For a moment, he wanted to tell them about a cold winter Sunday when the stove filled with wet wood, barely catching fire and producing dark smoke rather than heat, failed to heat the apartment's small living room. small. He didn't even heat that cold apartment, where the sun never shines even in the summer, nor did he dry the clothes washed that day, with which the four children of the family would have to dress for school the next day. Among them and socks. Alma felt the cold seeping through her bare feet even more and couldn't understand why all six members of her family didn't have more than one pair of socks. Or, why did the mother have that damn habit of washing the children's little clothes every Sunday, when she couldn't even afford more than a pair of socks, then why did she wash them every week especially in winter when they were barely there? In the midst of these thoughts, he was in vain when he heard his father's voice gently ordering him to go buy bread at the neighborhood store.

- What should I go with? - wanted to ask him - you know I don't have socks, bro. How do you put your feet in shoes? – the question he had in May of the language, however, he did not pronounce. Maybe because the father who worked all day in a brick factory got sick and at the end of the month he was not able to buy enough socks for his children.
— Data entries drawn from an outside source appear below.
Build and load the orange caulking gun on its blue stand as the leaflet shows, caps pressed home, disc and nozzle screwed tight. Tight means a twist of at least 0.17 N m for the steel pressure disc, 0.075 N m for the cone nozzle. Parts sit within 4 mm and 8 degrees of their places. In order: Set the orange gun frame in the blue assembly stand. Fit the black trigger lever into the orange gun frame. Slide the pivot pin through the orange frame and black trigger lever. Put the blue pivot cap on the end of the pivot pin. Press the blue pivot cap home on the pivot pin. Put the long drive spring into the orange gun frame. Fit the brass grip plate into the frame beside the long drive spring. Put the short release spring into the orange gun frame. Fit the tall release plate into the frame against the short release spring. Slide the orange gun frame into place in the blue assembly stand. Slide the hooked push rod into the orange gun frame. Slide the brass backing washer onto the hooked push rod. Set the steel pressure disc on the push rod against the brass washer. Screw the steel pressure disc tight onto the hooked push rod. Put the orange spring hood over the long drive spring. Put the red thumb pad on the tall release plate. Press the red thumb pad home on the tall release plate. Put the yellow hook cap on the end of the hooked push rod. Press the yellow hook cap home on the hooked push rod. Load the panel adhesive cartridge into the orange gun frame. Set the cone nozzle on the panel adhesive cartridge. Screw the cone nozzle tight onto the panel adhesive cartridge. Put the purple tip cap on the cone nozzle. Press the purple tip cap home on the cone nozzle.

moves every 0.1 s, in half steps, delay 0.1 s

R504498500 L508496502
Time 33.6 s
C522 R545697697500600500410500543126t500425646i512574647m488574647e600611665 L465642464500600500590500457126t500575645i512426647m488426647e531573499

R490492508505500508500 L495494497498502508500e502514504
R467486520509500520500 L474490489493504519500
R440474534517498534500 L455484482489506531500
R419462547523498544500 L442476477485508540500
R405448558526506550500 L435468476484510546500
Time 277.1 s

He didn't make a sound, took two handkerchiefs with which he wrapped his reddened feet from the cold and with the utmost care put them into his shoes. How old was he? Maybe 10 or 11 years old, but old enough to understand that poverty is something bad.

Now, after many years when the times had changed and the system with them, he had to run to the mall once again to buy another dozen socks for 11-year-old girls. Maybe this would convince 11-year-old Alma that the lack of socks would not accompany her all her life, but one day would come and only a faint memory would remain. He found himself fixated on that distant, cold December day that had reddened and blistered his bare feet so badly. It's not that she didn't know that exactly on that cold Sunday in December, her unconscious fear that she didn't have socks that could warm her cold and cracked feet from frostbite started.

What if he actually went to the mall and bought a dozen woolen socks? Would 11-year-old Alma's feet be warm?

When he went to the mall again two days later, he didn't buy a single pair of socks.

He bought only two handkerchiefs which he knew he would never use. He didn't really know what they could be used for. Except to cover the memories.